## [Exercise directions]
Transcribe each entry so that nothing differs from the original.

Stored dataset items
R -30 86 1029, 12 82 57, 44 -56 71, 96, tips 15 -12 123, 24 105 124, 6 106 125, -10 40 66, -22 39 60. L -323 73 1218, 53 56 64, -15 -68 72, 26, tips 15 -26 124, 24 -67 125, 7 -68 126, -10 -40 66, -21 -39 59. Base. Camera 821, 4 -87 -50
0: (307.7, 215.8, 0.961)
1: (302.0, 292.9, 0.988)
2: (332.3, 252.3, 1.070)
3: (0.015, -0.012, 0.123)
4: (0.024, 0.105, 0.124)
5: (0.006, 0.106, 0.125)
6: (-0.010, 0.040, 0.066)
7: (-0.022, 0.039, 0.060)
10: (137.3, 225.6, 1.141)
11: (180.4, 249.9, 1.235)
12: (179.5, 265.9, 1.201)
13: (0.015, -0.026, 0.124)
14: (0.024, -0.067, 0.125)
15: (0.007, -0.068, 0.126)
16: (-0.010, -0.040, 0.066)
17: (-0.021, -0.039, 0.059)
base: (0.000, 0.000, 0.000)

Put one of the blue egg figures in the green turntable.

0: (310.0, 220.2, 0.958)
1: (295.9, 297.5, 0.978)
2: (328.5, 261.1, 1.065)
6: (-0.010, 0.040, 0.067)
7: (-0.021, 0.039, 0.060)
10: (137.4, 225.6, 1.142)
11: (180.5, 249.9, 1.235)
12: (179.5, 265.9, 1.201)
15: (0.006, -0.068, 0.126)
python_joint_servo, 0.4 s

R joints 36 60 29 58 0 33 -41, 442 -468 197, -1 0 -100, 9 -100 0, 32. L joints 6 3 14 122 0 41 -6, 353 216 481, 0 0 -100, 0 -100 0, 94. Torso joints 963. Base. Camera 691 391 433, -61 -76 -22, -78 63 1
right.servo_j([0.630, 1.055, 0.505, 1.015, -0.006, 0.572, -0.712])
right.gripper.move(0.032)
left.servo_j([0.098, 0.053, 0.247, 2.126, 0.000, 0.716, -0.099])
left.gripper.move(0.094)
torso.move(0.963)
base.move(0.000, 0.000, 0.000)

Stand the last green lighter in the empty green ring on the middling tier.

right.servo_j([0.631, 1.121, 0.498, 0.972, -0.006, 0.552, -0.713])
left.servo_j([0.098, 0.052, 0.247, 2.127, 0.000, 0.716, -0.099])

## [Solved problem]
R -30 86 1029, 12 82 57, 44 -56 71, 96, tips 15 -12 123, 24 105 124, 6 106 125, -10 40 66, -22 39 60. L -323 73 1218, 53 56 64, -15 -68 72, 26, tips 15 -26 124, 24 -67 125, 7 -68 126, -10 -40 66, -21 -39 59. Base. Camera 821, 4 -87 -50
0: (307.7, 215.8, 0.961)
1: (302.0, 292.9, 0.988)
2: (332.3, 252.3, 1.070)
3: (0.015, -0.012, 0.123)
4: (0.024, 0.105, 0.124)
5: (0.006, 0.106, 0.125)
6: (-0.010, 0.040, 0.066)
7: (-0.022, 0.039, 0.060)
10: (137.3, 225.6, 1.141)
11: (180.4, 249.9, 1.235)
12: (179.5, 265.9, 1.201)
13: (0.015, -0.026, 0.124)
14: (0.024, -0.067, 0.125)
15: (0.007, -0.068, 0.126)
16: (-0.010, -0.040, 0.066)
17: (-0.021, -0.039, 0.059)
base: (0.000, 0.000, 0.000)

Put one of the blue egg figures in the green turntable.

0: (310.0, 220.2, 0.958)
1: (295.9, 297.5, 0.978)
2: (328.5, 261.1, 1.065)
6: (-0.010, 0.040, 0.067)
7: (-0.021, 0.039, 0.060)
10: (137.4, 225.6, 1.142)
11: (180.5, 249.9, 1.235)
12: (179.5, 265.9, 1.201)
15: (0.006, -0.068, 0.126)
python_joint_servo, 0.4 s

R joints 36 60 29 58 0 33 -41, 442 -468 197, -1 0 -100, 9 -100 0, 32. L joints 6 3 14 122 0 41 -6, 353 216 481, 0 0 -100, 0 -100 0, 94. Torso joints 963. Base. Camera 691 391 433, -61 -76 -22, -78 63 1
right.servo_j([0.630, 1.055, 0.505, 1.015, -0.006, 0.572, -0.712])
right.gripper.move(0.032)
left.servo_j([0.098, 0.053, 0.247, 2.126, 0.000, 0.716, -0.099])
left.gripper.move(0.094)
torso.move(0.963)
base.move(0.000, 0.000, 0.000)

Stand the last green lighter in the empty green ring on the middling tier.

right.servo_j([0.631, 1.121, 0.498, 0.972, -0.006, 0.552, -0.713])
left.servo_j([0.098, 0.052, 0.247, 2.127, 0.000, 0.716, -0.099])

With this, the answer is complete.